The upper section of the LB&P between Lindsay and Bobcaygeon was abandoned on 15 June 1961, and some of the route was later re-used for a local road. The final section of the Bobcaygeon Sub, the original GB&S south of Lindsay, was abandoned on 25 November 1987. The small section within Lindsay, shared by the LB&P and GB&S, was used briefly until 1990.

===Current use===
The section leading out of Bobcaygeon, including the two bridges over the Bobcaygeon River and Emily Creek, was purchased by the Village of Bobcaygeon on 27 February 1963. This was used to provide access to Sturgeon Lake, and forms today's Kawartha Lakes Road 24. The bridge in Bobcaygeon was widened to two lanes in 1973.

Road 24 ends at Ontario Highway 36 just north of the town of Dunsford, with a short section south of 36 used as Dunsford's Community Centre Road. Between Dunsford and Heights Road, a distance of 7 km, is the only portion of the line being used as a trail, the Dunsford Nature Trail.

The LB&P closed before rail trails became popular, and most of the route has been abandoned. A few other portions of the route are used as access roads or private driveways, but the majority now lies on active farmland. The only surviving station is the "Swiss Cottage" style Dunsford Station, now used as a cottage.

==Services==
Passenger service was offered with two daily round-trip trains between Bobcaygeon and Burketon Station, with a third mixed service train between Lindsay and Burketon. A Peterboro Lake Simcoe Navigation Co. steamer left Bobcaygeon for Stony Lake straight after the noon train arrived.
The Bobcaygeon Special was a special weekend service that left Toronto Union Station at 1 pm on Saturday and returned via the CPR's North Toronto railway station on Sunday evening. This allowed downtown workers to leave for the country after working half a day on Saturday, and then return at a point closer to their homes the next day.
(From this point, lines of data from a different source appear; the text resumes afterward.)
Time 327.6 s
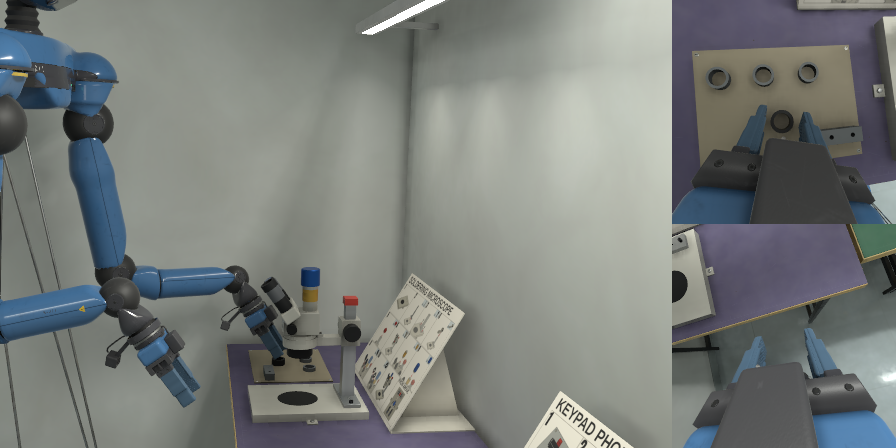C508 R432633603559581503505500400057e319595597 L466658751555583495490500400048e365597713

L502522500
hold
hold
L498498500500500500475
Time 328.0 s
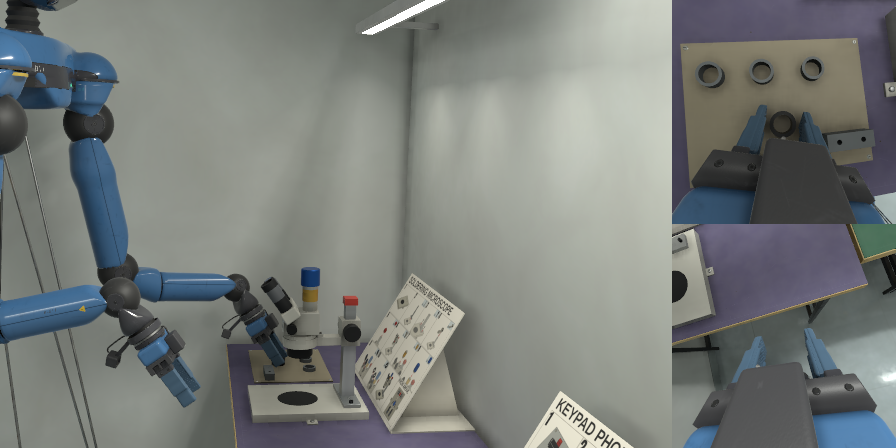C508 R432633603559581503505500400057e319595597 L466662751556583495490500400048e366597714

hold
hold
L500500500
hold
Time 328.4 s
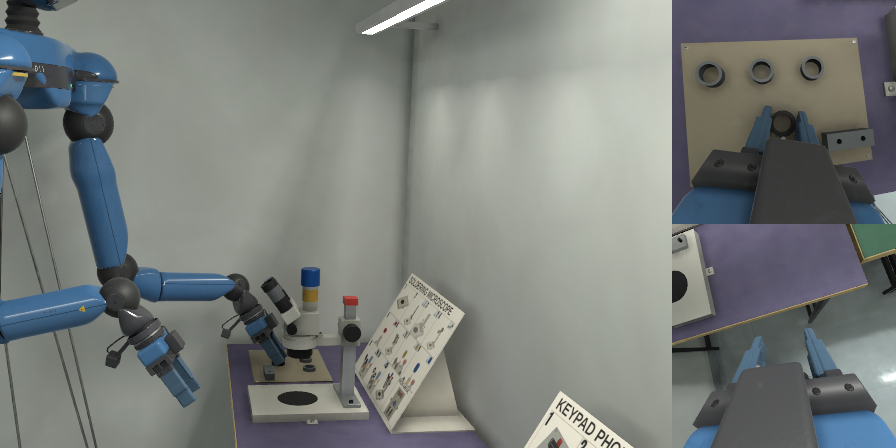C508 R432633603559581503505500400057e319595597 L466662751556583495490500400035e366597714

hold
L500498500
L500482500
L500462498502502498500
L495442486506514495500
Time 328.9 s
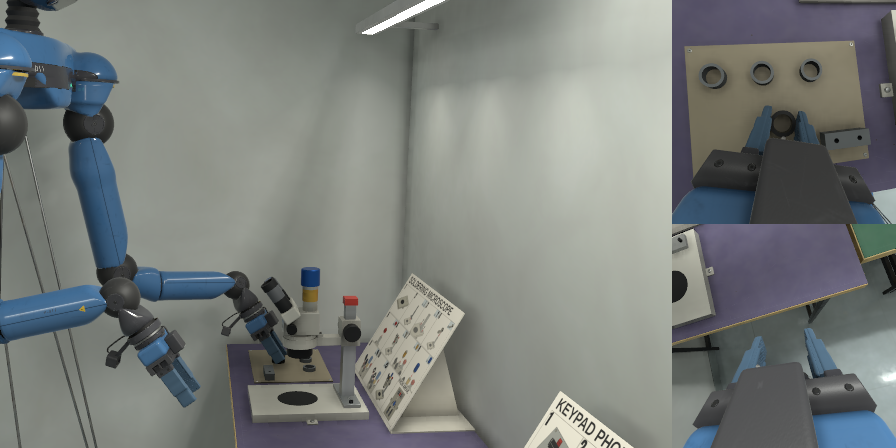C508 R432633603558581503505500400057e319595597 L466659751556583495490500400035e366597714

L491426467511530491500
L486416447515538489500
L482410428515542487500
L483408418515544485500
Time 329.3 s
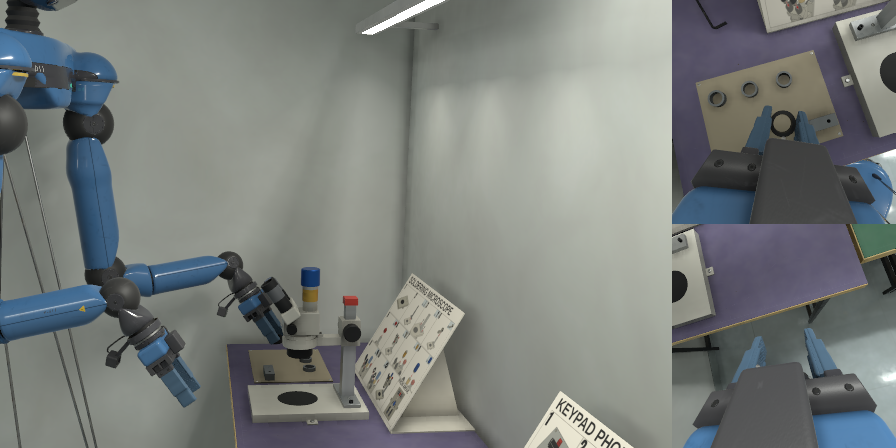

After the construction of the GB&S, additional service was also offered from Peterborough to Lindsay and then on to Bobcaygeon, but then returning along Burketon to North Toronto. After the closure of the southern section of the LB&P, services ran from Peterborough to Lindsay and Bobcaygeon, with connections both ways to and from Toronto at Dranoel.
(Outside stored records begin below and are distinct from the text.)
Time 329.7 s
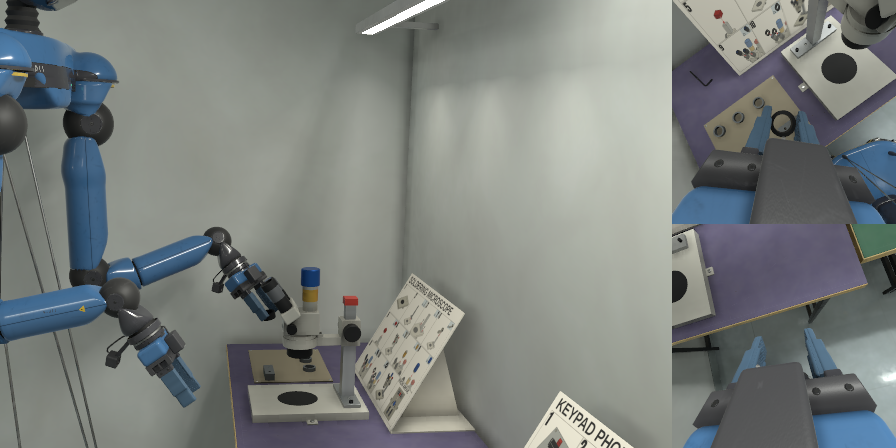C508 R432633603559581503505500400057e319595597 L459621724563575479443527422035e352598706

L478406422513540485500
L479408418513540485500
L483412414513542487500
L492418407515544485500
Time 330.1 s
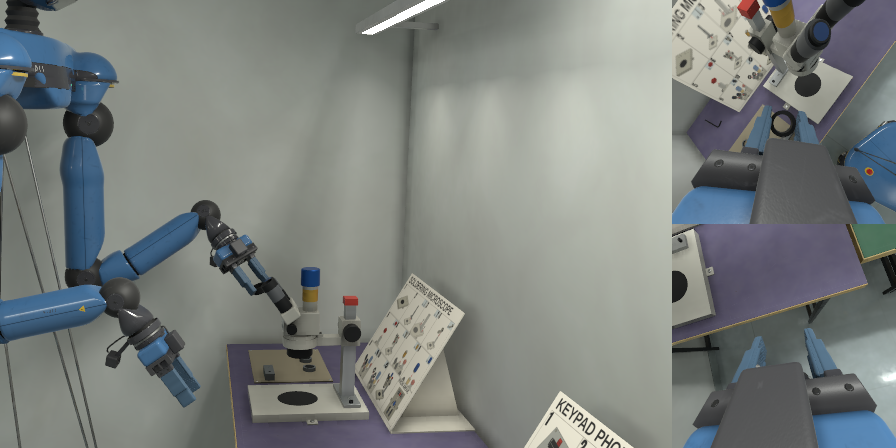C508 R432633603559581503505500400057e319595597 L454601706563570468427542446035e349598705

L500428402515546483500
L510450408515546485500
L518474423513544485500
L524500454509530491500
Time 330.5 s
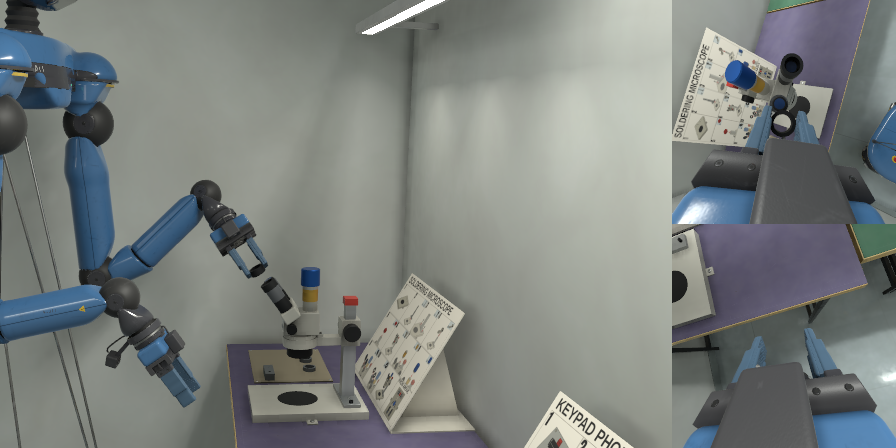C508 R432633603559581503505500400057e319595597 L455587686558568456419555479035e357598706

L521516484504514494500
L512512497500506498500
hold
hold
Passengers services along the entire route ended on 26 October 1957. The Bobcaygeon station was demolished in 1961. Lindsay station was briefly used as a museum, but was itself demolished in 1964.

==Route==
The LB&P ran almost due north from Burketon Station to a point near Williams Point where it turned north-northeast to round Lake Scugog. It turned north again outside O'Donnell Landing for the short remaining run into Lindsay. It entered the town on the east side of Scugog River, following it as it bent to the west, where it was joined by the Midland's line from Port Hope. The LB&P built a new station on Caroline Street near the corner of Queen St. to provide passenger service.

After running north past the station in Lindsay, the line turned east to leave the town, then northeast towards Bobcaygeon. This area of land is relatively flat, and the line is almost perfectly straight. At Emily Creek, just south of Sturgeon Lake, the line turned northward to run along the southern shore of the lake. A large trestle bridge carried the line across the mouth of the Creek. The line then runs roughly west-northwest for the short remaining distance to Bobcaygeon, crossing the Bobcaygeon River near Minns Avenue, and then ending at William's Street. The swing bridge at Bobcaygeon limited weights to smaller locomotives, including D-4 class 4-6-0.

Stations on the southern portion of the line were Burketon, Nestleton Station (south of the town of Nestleton) and Janetville near modern View Lake. The LB&P and GB&S met at Lindsay Junction, just south of town, and shared rails north from that point to the Lindsay station, one of CPR's rare "witch's hat" style stations with a round waiting room topped with a conical roof. From Lindsay to Bobcaygeon stations were Dunsford, Ancona and Kenstone and then Bobcaygeon at the corner of Mansfield and Park Streets.